Written by Ogunbiyi Ayobami Lolade

Some people have a strong passion for fashion, and just like Diane Von Furstenberg, they also believe that “style is something each of us already have, all we need to do is find it.” One of these exceptional individuals is Mobolaji Olujimi Dawodu.

Mobolaji Olujimi Dawodu is a Nigerian-American fashion stylist who was born in Nigeria and raised in Virginia. His background cuts across African and American cultures, though most of his fashion sense stems from his parents because his mother had a small clothing business growing up, and both his parents were stylish.

In an interview with Fashionista 2019, Dawodu explains that being a stylist takes a lot of hard work, time, and dedication. In some cases, stylists are dismissed or even looked down on because they simply “choose clothes,” but Dawodu has proved that being a stylist is more than just choosing clothes.

Stylists have a significant role in making sure a campaign shoot meets up and also helps to encourage the creative team, which includes the photographers and models.

Having spent over ten years at The Fader and traveling around the world, he has also worked in film, costume designing for directors.

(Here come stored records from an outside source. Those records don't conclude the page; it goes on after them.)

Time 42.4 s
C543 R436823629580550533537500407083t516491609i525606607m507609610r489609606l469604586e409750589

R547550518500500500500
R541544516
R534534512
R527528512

Some of the directors he has designed for are Mira Nair and, most recently, Hiro Murai, in the musical movie Guava Island starring Donald Glover and Rihanna.

He is currently a fashion style editor at GQ and is known for vibrant colors, bold prints, and comfy long johns. Recently, Mobalaji styled “African Giant” Burna Boy for his debut appearance in the Spring/Summer edition of GQ Style.

Over the years, he has successfully infused African culture in his styling, which makes him unique.